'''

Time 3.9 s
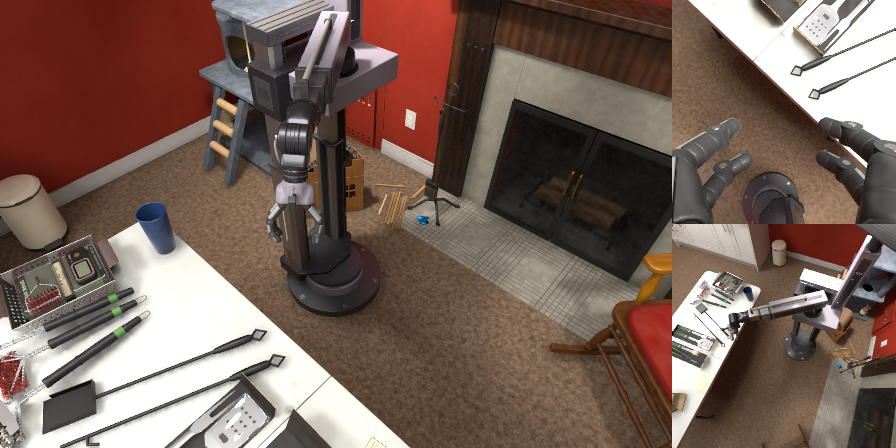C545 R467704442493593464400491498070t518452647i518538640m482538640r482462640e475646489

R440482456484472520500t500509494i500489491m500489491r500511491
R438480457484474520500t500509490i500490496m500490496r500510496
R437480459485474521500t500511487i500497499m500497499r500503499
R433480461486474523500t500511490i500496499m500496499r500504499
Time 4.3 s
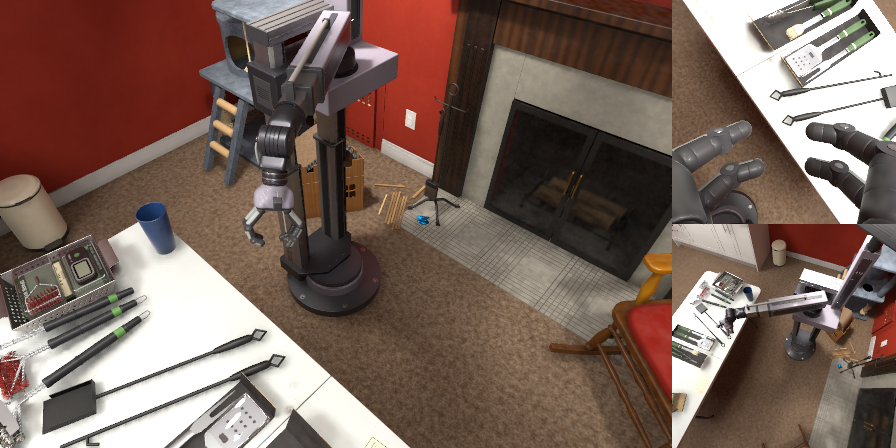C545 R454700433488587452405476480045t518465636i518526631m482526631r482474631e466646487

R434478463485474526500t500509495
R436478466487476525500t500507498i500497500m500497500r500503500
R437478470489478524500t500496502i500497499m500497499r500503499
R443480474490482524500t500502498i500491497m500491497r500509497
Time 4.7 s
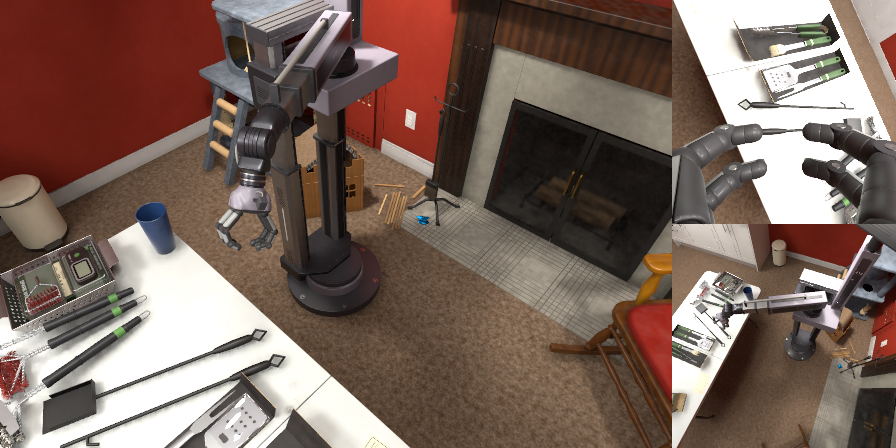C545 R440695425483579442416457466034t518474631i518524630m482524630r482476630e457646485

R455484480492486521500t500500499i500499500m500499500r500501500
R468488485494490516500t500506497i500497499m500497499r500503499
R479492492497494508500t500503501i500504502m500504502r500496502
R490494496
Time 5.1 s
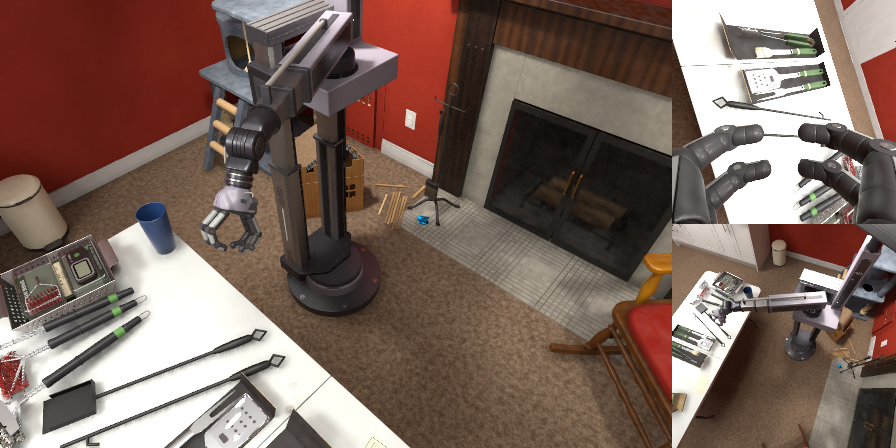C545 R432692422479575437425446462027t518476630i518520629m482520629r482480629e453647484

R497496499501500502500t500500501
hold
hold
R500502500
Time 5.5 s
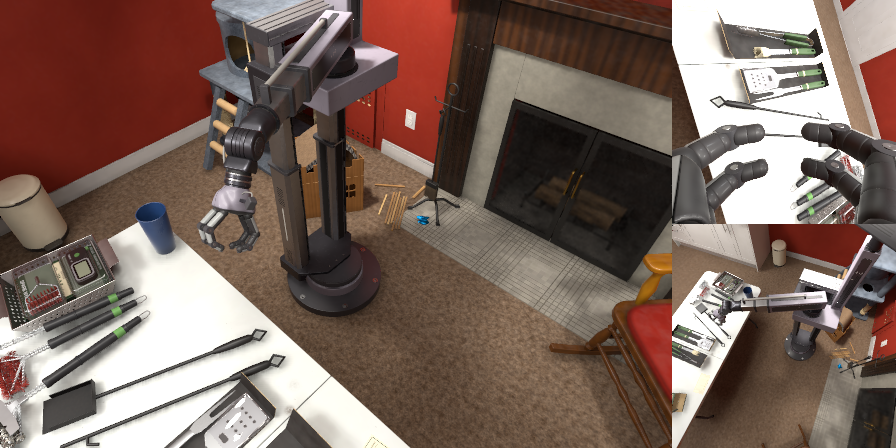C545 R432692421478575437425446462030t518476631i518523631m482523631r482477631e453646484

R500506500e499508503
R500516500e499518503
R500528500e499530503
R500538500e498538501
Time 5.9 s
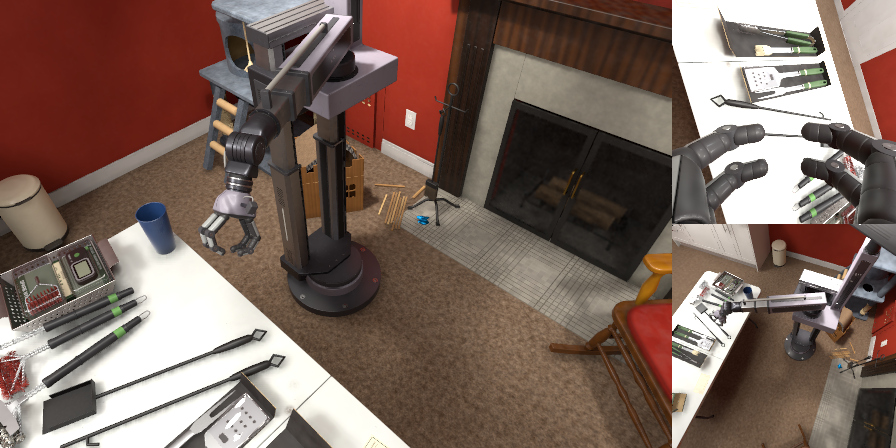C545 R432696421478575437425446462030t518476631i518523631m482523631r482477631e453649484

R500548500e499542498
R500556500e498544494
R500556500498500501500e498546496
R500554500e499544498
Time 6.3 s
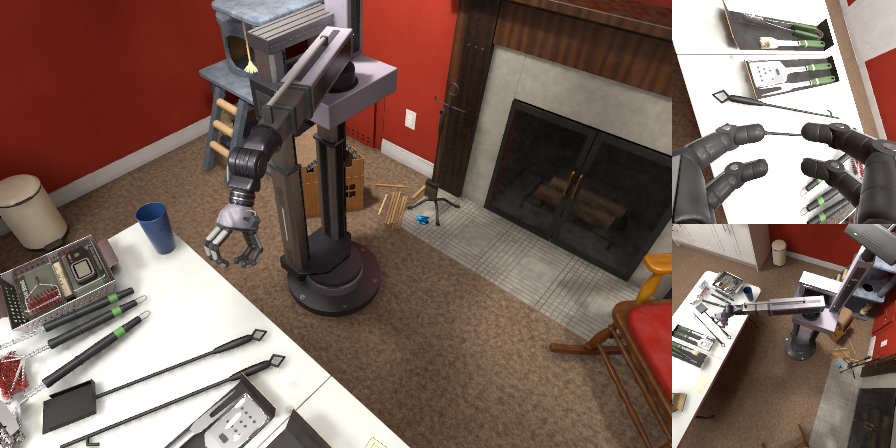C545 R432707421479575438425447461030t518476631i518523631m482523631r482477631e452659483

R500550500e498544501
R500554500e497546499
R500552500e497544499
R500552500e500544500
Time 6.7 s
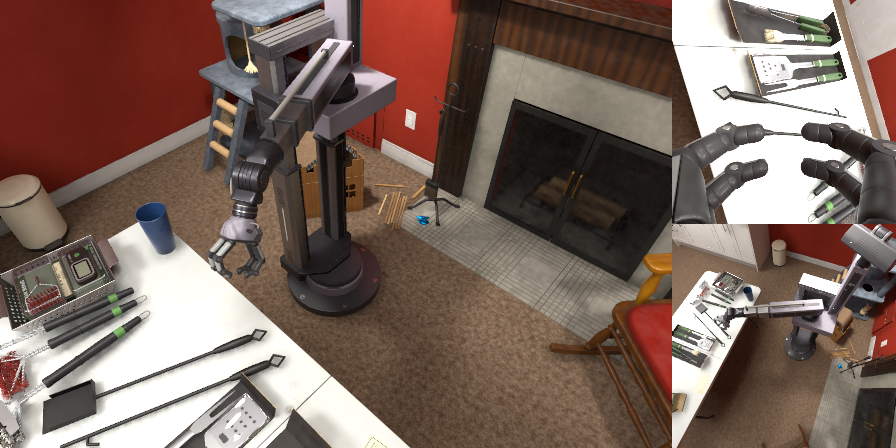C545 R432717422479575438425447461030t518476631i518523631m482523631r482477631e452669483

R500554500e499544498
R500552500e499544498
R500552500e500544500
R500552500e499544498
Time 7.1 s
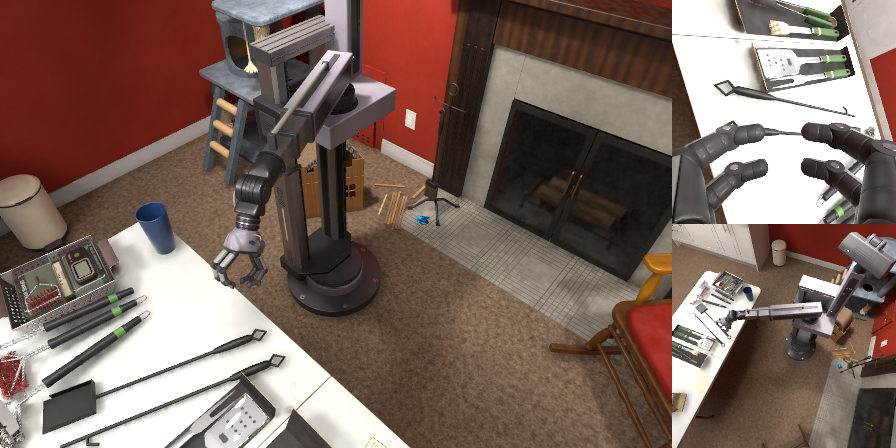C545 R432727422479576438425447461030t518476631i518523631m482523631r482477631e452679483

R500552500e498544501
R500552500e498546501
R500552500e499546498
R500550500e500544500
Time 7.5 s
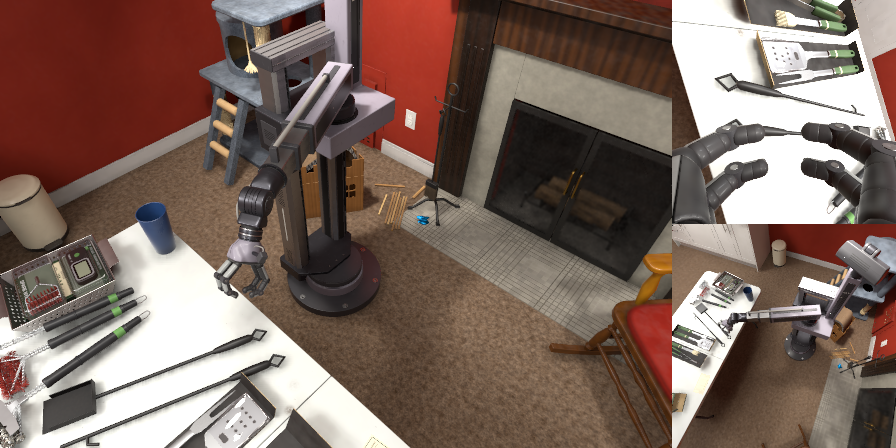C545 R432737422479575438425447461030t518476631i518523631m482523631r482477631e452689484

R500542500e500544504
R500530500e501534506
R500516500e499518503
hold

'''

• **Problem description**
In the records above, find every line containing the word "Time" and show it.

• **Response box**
Time 3.9 s
Time 4.3 s
Time 4.7 s
Time 5.1 s
Time 5.5 s
Time 5.9 s
Time 6.3 s
Time 6.7 s
Time 7.1 s
Time 7.5 s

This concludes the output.